Zudem müssten einige Vorgaben für Energiewirtschaft und Industrie weiter verschärft werden, darunter die CO2-Grenzwerte für Autos. Das Emissionshandelssystem ETS, das bisher nur Kraftwerke und Fabriken einschließt, soll auf Gebäude und Verkehr ausgedehnt werden.
Unterstützung für den Plan
Begrüßt wird der Plan aus den Reihen von Umwelt- und Klimaschützern. Auch Österreichs Vizekanzler Werner Kogler und Klimaschutzministerin Leonore Gewessler begrüßen den Vorschlag.
Pasend dazu schickte Gewessler heute den Entwurf für das überfällige "Erneuerbaren Ausbau Gesetz 2020" (EAG 2020) in Begutachtung. Damit soll das Fördersystem grundlegend werden, um die Produktionskapazität für Strom aus erneuerbaren Quellen bis 2030 um 27 TWh auszubauen. Das Gesetz soll am 1. Jänner 2021 in Kraft treten.

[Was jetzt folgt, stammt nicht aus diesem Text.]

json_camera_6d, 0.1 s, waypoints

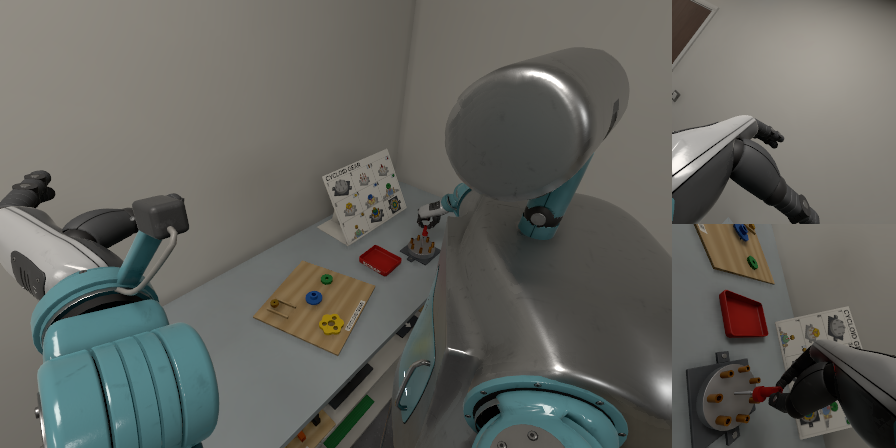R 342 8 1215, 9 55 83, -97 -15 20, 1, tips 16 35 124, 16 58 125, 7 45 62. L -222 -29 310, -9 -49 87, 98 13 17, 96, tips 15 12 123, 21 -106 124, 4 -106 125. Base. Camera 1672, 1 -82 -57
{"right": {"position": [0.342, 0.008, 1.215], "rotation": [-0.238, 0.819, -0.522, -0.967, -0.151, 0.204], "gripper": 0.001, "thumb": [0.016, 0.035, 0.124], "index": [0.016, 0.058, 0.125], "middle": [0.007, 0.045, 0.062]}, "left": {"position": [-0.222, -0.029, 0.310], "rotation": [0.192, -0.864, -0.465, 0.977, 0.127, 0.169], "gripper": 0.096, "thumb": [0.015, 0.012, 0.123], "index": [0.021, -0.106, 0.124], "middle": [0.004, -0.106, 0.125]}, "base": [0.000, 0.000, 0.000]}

"Das Gesetz ist der zentrale Baustein am Weg 100 Prozent Strom aus erneuerbaren Energien bis 2030", sagt Gewessler. Die nächsten zehn Jahre sieht sie als entscheidend für den Erfolg der Energiewende in Österreich. Weil das Thema Energie in Österreich eine Ländermaterie ist, ist für den Beschluss das EAG allerdings eine Zweidrittelmehrheit sowohl im Nationalrat als auch im Bundesrat erforderlich.